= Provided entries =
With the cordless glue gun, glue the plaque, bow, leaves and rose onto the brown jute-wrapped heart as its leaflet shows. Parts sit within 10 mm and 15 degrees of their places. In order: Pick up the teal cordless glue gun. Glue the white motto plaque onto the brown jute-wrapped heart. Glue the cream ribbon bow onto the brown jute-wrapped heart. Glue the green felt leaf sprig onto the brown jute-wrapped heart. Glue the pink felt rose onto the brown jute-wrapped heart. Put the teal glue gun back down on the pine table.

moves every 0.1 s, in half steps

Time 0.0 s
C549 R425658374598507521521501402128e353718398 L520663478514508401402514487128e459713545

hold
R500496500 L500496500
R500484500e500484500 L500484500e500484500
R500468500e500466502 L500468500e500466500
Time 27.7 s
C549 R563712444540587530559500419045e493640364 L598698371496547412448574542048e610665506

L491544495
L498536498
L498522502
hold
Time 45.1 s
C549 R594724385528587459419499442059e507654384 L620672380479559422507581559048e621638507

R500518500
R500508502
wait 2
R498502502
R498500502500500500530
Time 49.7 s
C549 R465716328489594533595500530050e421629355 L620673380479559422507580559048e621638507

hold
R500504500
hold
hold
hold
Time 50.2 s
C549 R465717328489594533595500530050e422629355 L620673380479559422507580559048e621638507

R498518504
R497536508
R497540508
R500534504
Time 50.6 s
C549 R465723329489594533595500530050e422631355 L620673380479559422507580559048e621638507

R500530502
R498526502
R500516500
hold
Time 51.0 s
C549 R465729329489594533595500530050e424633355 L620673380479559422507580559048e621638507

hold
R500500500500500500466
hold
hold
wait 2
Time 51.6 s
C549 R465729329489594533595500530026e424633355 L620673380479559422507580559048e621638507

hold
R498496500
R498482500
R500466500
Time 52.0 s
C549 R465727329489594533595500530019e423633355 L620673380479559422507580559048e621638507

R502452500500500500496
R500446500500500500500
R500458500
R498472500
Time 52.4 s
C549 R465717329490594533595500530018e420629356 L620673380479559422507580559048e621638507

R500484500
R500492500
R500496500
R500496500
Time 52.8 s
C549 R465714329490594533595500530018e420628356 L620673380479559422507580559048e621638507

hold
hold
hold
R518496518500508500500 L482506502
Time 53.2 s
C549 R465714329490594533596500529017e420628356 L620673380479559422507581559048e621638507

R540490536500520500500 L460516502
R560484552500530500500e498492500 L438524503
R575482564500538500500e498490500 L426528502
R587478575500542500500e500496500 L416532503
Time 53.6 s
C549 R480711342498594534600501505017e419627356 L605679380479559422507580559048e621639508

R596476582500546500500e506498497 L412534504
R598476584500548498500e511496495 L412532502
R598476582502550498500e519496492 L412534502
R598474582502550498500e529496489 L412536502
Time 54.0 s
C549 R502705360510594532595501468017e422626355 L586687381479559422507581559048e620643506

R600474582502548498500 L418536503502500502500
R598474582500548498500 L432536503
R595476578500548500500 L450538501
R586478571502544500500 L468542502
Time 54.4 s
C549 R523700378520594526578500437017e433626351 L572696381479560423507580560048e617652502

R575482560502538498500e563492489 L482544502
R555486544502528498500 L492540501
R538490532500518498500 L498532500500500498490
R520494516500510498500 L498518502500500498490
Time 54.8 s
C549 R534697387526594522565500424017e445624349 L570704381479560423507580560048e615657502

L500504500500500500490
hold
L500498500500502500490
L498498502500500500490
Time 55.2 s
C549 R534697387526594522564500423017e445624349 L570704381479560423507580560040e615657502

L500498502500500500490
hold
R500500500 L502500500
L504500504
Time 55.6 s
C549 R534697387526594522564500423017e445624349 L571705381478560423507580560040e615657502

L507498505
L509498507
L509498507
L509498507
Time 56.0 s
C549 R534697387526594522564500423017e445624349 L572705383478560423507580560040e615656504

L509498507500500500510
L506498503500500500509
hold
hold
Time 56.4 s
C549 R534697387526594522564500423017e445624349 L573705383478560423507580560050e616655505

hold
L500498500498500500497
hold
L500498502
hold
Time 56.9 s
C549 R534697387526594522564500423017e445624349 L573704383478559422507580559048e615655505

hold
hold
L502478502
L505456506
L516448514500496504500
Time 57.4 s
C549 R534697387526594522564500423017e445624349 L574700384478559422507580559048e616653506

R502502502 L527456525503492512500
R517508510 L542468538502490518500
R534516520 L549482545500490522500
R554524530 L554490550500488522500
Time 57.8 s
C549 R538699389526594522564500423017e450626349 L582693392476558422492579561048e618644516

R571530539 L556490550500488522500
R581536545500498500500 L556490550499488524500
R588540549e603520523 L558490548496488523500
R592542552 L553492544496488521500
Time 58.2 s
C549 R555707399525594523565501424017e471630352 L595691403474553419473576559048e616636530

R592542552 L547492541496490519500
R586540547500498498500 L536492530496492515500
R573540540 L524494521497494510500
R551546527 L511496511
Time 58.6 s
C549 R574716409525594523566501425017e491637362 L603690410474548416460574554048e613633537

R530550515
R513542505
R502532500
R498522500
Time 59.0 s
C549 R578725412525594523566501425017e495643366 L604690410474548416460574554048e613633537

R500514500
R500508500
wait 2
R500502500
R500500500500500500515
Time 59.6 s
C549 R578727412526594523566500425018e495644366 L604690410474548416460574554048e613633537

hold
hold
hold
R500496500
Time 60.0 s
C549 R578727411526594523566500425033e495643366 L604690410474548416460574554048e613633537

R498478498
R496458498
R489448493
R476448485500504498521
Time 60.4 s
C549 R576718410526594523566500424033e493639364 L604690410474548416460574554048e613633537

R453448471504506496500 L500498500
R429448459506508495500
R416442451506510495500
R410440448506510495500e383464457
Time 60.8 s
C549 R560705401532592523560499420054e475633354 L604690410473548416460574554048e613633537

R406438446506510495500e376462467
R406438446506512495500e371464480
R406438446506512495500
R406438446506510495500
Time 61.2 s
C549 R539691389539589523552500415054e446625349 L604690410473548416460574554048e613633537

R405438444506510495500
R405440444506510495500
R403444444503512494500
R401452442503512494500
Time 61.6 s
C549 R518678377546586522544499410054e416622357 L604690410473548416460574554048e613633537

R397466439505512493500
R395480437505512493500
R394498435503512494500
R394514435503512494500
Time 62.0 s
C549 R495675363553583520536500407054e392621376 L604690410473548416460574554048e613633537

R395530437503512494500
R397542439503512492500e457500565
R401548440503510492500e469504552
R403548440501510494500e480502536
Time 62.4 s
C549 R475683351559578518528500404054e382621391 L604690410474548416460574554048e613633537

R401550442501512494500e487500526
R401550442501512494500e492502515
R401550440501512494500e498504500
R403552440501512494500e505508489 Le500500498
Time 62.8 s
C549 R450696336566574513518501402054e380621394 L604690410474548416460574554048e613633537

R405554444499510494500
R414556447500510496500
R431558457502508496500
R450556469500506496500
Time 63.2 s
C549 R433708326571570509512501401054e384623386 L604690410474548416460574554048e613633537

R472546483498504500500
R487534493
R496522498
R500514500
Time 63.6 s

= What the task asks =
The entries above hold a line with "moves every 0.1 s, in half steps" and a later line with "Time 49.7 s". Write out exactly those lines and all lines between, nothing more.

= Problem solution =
moves every 0.1 s, in half steps

Time 0.0 s
C549 R425658374598507521521501402128e353718398 L520663478514508401402514487128e459713545

hold
R500496500 L500496500
R500484500e500484500 L500484500e500484500
R500468500e500466502 L500468500e500466500
Time 27.7 s
C549 R563712444540587530559500419045e493640364 L598698371496547412448574542048e610665506

L491544495
L498536498
L498522502
hold
Time 45.1 s
C549 R594724385528587459419499442059e507654384 L620672380479559422507581559048e621638507

R500518500
R500508502
wait 2
R498502502
R498500502500500500530
Time 49.7 s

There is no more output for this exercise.